Quote:
Originally Posted by Brokenstars
He was not talking about physical tells at all as when he starts talking about poker/solvers he specifically says, "and we can talk about chess the sameway". He doesn't understand the definition of gto.
https://youtu.be/bcGwHworAo0?t=3794
He says,
"The problem with GTO is that you can actually be very exploitative against somebody that's actually playing perfectly because the AI is perfected around what is the rational set of decisions in every spot and so you can set people up to make a lot of really bad mistakes and I think helmuth understands that and so because he is one of like this dying breed of people that plays live he's able to just be so exploitative"
I’m pretty sure that chess engines are an iterative process that changes its play from experience.
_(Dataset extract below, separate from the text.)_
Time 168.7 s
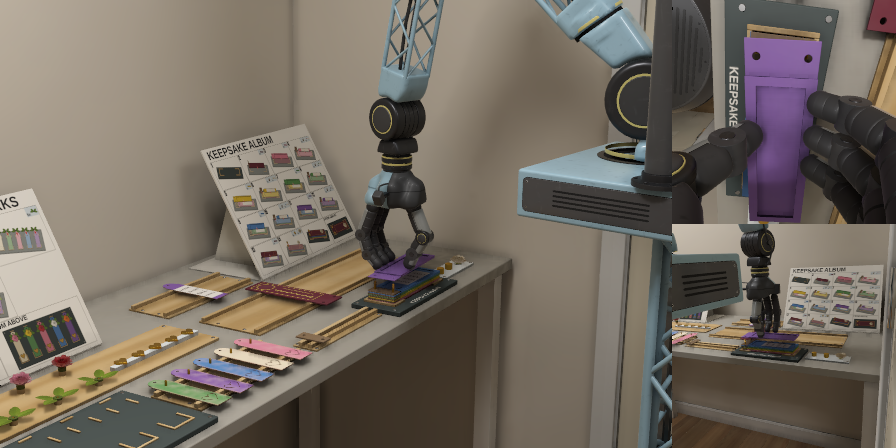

The early bots were terrible, but as they play more and more they converge towards the correct strategy. Not saying this is the same for poker GTO.
I was watching a documentary on the Go AI, and it is very surprising how experimental it is and how it tests out different strategies seemingly just because it wants to try it out. Since AI’s are able to play tons of games before converging on the correct strategy, it doesn’t make sense to think about them as always making the most rational decisions. Some AI’s basically brute force what it thinks is the optimal strategy.
But I think that AI’s aren’t playing the perfect strategy in chess, or else they wouldn’t always be improving. They are just getting better and better.